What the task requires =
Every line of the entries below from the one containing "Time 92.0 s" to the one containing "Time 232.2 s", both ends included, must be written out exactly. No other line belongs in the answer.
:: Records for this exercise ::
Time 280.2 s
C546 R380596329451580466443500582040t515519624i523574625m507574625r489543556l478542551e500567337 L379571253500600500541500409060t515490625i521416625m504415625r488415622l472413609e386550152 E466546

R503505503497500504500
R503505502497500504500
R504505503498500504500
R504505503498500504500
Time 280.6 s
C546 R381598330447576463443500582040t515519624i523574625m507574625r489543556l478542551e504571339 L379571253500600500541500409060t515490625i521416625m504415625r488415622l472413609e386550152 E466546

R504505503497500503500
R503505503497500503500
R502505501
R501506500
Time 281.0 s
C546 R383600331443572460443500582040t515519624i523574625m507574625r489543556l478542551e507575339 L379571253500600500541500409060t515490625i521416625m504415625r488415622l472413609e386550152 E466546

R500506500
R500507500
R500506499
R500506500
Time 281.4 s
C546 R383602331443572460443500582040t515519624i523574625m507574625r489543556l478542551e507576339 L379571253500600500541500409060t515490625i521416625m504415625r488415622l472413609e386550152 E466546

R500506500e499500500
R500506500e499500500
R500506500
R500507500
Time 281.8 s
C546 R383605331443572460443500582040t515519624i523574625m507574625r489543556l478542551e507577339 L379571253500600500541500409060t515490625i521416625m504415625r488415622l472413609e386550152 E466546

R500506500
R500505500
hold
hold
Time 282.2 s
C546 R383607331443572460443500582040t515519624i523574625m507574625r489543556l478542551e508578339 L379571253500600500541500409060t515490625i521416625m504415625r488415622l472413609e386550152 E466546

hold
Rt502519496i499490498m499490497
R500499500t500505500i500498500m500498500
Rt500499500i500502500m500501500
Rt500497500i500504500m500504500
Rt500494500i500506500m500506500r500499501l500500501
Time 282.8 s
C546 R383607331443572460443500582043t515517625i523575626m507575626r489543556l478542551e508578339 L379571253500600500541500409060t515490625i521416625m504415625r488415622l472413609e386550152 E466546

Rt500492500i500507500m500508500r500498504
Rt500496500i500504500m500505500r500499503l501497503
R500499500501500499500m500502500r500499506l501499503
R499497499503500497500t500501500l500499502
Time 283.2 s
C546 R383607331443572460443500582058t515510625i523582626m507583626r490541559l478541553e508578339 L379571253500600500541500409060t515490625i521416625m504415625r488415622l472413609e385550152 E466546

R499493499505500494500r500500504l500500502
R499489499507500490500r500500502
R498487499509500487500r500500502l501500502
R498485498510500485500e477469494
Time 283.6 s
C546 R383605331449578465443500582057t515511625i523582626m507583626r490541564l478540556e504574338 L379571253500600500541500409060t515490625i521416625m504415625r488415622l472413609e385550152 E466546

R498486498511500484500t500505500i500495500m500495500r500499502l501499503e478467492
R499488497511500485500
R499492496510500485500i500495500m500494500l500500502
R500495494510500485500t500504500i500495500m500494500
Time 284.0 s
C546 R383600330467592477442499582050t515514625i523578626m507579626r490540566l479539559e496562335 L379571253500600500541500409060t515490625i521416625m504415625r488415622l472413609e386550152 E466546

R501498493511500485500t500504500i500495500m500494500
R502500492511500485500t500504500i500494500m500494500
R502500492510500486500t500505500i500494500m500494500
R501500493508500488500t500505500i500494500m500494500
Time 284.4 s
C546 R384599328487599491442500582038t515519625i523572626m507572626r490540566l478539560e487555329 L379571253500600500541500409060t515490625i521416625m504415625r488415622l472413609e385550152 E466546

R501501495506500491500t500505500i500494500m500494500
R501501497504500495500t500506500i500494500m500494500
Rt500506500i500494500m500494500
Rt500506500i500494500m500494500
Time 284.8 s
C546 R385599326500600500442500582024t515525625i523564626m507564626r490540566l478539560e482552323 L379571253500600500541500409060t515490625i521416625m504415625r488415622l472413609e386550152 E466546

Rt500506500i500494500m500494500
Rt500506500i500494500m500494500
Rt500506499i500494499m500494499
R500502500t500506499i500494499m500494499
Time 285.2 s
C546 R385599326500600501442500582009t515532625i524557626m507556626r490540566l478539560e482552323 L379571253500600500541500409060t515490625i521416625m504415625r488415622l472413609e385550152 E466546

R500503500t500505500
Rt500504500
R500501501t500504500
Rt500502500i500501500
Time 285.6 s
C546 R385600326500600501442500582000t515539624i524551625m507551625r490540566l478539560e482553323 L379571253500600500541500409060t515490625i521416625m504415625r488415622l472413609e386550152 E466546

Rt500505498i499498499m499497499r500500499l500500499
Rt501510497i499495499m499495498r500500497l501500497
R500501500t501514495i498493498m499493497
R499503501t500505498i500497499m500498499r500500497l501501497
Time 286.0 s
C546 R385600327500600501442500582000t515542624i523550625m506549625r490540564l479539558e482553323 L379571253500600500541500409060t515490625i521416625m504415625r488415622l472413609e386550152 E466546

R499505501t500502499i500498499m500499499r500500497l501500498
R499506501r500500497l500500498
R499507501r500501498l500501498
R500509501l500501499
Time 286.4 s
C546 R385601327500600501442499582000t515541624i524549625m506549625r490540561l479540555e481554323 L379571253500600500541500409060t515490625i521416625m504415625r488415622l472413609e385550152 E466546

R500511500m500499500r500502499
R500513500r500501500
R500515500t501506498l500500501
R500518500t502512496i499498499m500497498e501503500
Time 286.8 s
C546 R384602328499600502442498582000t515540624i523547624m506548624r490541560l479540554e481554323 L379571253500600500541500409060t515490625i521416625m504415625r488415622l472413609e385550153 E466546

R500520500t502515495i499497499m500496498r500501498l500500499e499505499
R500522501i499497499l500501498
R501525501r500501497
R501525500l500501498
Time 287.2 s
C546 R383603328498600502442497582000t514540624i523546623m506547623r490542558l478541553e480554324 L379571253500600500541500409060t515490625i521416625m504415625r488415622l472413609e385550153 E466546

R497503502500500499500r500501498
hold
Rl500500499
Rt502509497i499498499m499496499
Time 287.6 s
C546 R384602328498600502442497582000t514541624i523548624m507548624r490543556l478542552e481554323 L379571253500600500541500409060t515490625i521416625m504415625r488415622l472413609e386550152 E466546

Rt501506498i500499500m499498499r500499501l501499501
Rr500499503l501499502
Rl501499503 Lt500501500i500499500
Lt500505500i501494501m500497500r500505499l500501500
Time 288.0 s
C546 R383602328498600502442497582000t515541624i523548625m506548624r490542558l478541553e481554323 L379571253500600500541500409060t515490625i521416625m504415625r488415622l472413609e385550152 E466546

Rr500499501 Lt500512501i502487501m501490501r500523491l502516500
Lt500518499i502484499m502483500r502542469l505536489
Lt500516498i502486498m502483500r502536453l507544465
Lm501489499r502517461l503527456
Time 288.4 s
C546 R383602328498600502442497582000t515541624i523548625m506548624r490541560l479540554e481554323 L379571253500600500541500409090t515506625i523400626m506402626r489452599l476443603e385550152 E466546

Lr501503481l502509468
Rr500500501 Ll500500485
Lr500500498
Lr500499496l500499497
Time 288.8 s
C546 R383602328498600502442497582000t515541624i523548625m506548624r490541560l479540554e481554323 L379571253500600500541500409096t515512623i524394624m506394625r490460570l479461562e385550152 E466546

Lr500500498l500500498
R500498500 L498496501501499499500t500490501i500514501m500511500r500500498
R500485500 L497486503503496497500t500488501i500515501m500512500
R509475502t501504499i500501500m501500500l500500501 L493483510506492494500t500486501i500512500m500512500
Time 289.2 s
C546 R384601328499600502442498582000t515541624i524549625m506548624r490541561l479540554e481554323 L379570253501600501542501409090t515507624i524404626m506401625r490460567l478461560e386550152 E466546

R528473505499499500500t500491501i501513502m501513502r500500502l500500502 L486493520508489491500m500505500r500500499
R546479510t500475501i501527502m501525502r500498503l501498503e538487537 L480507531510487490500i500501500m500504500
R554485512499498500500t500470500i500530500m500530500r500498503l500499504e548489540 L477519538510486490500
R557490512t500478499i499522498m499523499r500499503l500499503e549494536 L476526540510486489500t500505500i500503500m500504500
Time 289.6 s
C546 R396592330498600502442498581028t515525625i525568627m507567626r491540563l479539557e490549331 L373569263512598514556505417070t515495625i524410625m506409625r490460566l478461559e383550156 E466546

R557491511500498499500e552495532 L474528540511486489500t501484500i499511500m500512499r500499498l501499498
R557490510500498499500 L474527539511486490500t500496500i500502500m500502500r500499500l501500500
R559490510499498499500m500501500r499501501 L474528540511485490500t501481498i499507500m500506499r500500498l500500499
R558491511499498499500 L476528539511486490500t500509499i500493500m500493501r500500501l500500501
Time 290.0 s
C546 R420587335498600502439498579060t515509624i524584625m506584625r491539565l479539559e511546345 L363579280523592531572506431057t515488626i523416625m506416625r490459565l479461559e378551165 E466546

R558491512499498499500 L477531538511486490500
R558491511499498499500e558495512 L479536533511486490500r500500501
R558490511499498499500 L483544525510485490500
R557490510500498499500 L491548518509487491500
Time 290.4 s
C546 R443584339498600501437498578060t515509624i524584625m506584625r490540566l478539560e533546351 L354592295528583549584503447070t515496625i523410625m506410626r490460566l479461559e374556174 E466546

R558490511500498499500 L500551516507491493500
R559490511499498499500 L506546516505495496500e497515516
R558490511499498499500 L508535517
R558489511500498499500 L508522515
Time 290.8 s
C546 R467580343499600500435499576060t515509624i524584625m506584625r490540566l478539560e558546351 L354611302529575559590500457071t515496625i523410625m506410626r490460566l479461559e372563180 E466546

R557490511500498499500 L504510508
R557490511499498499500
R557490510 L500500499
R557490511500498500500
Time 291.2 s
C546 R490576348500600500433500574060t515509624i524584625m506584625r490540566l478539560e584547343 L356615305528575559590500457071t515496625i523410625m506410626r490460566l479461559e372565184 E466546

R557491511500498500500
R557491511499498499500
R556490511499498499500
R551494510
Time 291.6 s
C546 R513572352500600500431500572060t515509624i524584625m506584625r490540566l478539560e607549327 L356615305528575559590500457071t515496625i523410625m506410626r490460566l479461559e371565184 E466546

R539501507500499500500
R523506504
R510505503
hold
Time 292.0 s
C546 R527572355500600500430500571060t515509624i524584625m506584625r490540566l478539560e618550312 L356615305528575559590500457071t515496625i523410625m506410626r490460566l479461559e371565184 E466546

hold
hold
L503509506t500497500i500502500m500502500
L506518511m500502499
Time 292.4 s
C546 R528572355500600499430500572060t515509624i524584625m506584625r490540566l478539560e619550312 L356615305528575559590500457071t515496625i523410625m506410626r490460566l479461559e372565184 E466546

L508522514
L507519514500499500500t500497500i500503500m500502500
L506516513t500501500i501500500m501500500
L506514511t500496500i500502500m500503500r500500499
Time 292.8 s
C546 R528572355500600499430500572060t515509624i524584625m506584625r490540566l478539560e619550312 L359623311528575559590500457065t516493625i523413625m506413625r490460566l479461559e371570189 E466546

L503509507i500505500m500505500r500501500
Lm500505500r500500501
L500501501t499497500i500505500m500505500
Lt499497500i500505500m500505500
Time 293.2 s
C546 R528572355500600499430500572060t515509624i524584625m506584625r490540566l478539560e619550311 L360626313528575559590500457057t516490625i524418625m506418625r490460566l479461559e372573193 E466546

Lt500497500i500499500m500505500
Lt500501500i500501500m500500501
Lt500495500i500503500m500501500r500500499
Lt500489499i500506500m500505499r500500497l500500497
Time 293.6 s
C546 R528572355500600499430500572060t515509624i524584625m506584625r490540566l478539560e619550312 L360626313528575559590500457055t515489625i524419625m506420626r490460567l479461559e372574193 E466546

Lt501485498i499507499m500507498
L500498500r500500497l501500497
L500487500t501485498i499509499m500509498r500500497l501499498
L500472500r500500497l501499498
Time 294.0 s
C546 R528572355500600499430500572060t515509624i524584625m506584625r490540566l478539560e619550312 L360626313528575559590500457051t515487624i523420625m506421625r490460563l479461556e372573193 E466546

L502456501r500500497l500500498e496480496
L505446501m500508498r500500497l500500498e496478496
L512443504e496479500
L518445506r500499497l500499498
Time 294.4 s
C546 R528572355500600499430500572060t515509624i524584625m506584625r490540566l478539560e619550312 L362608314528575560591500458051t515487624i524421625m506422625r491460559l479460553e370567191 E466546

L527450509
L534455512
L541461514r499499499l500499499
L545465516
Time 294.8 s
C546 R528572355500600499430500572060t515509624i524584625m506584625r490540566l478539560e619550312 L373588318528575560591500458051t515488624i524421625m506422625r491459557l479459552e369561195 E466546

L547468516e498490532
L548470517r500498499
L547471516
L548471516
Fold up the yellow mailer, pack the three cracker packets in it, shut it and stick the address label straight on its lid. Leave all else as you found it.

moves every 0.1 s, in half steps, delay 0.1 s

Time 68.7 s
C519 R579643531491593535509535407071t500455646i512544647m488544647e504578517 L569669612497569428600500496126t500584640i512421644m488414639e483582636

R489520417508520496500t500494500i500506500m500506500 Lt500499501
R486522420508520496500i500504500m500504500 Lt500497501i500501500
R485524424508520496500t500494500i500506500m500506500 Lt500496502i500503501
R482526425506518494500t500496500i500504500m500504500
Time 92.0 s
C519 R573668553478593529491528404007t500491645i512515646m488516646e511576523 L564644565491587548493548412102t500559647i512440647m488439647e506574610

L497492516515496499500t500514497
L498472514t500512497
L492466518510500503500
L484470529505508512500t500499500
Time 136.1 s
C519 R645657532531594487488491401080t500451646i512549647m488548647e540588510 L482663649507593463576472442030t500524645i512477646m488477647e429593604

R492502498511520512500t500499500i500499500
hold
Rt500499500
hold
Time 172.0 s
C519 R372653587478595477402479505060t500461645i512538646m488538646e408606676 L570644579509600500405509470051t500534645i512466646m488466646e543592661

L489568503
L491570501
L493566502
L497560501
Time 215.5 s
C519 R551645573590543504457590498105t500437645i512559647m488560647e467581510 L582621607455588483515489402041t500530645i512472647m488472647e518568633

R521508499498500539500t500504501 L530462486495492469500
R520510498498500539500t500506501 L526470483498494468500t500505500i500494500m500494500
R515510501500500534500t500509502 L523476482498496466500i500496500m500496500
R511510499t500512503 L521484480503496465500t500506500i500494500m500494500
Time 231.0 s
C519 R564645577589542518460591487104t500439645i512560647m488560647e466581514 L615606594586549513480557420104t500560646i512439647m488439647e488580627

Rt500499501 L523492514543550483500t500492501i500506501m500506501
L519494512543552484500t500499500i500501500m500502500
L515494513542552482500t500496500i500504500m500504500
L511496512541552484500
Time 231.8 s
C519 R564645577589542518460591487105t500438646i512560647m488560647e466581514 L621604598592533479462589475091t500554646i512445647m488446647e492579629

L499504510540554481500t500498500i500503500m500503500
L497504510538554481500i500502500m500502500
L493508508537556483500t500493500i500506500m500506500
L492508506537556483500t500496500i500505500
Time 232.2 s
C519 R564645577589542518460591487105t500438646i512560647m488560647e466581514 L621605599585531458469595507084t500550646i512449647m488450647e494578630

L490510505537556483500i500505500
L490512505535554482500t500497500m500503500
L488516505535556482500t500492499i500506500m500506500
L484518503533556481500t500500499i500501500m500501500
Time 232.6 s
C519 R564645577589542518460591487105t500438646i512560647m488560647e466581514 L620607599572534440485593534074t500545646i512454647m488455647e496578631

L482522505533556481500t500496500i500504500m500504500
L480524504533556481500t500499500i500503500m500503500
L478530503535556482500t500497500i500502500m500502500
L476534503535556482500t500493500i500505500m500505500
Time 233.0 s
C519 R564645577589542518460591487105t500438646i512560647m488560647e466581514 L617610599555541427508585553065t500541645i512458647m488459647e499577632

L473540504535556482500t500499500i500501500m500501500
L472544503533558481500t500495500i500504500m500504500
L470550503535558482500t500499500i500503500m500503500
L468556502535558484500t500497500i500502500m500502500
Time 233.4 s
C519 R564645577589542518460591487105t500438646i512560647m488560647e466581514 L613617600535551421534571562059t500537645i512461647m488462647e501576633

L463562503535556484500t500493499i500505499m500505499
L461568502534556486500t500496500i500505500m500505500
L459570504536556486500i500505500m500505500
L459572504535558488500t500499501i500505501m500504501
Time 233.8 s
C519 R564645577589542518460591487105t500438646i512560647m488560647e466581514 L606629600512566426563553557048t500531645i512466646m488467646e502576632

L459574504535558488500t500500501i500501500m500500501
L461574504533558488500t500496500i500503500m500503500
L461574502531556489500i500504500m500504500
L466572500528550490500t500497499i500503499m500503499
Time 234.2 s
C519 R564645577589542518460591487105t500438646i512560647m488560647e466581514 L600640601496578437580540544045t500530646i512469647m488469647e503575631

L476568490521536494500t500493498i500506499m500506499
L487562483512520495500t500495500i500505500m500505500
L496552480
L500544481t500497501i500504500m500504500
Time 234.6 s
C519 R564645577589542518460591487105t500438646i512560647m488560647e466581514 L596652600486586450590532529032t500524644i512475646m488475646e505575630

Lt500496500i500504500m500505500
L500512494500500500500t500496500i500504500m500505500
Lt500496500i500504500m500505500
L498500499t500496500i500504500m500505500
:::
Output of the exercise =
Time 92.0 s
C519 R573668553478593529491528404007t500491645i512515646m488516646e511576523 L564644565491587548493548412102t500559647i512440647m488439647e506574610

L497492516515496499500t500514497
L498472514t500512497
L492466518510500503500
L484470529505508512500t500499500
Time 136.1 s
C519 R645657532531594487488491401080t500451646i512549647m488548647e540588510 L482663649507593463576472442030t500524645i512477646m488477647e429593604

R492502498511520512500t500499500i500499500
hold
Rt500499500
hold
Time 172.0 s
C519 R372653587478595477402479505060t500461645i512538646m488538646e408606676 L570644579509600500405509470051t500534645i512466646m488466646e543592661

L489568503
L491570501
L493566502
L497560501
Time 215.5 s
C519 R551645573590543504457590498105t500437645i512559647m488560647e467581510 L582621607455588483515489402041t500530645i512472647m488472647e518568633

R521508499498500539500t500504501 L530462486495492469500
R520510498498500539500t500506501 L526470483498494468500t500505500i500494500m500494500
R515510501500500534500t500509502 L523476482498496466500i500496500m500496500
R511510499t500512503 L521484480503496465500t500506500i500494500m500494500
Time 231.0 s
C519 R564645577589542518460591487104t500439645i512560647m488560647e466581514 L615606594586549513480557420104t500560646i512439647m488439647e488580627

Rt500499501 L523492514543550483500t500492501i500506501m500506501
L519494512543552484500t500499500i500501500m500502500
L515494513542552482500t500496500i500504500m500504500
L511496512541552484500
Time 231.8 s
C519 R564645577589542518460591487105t500438646i512560647m488560647e466581514 L621604598592533479462589475091t500554646i512445647m488446647e492579629

L499504510540554481500t500498500i500503500m500503500
L497504510538554481500i500502500m500502500
L493508508537556483500t500493500i500506500m500506500
L492508506537556483500t500496500i500505500
Time 232.2 s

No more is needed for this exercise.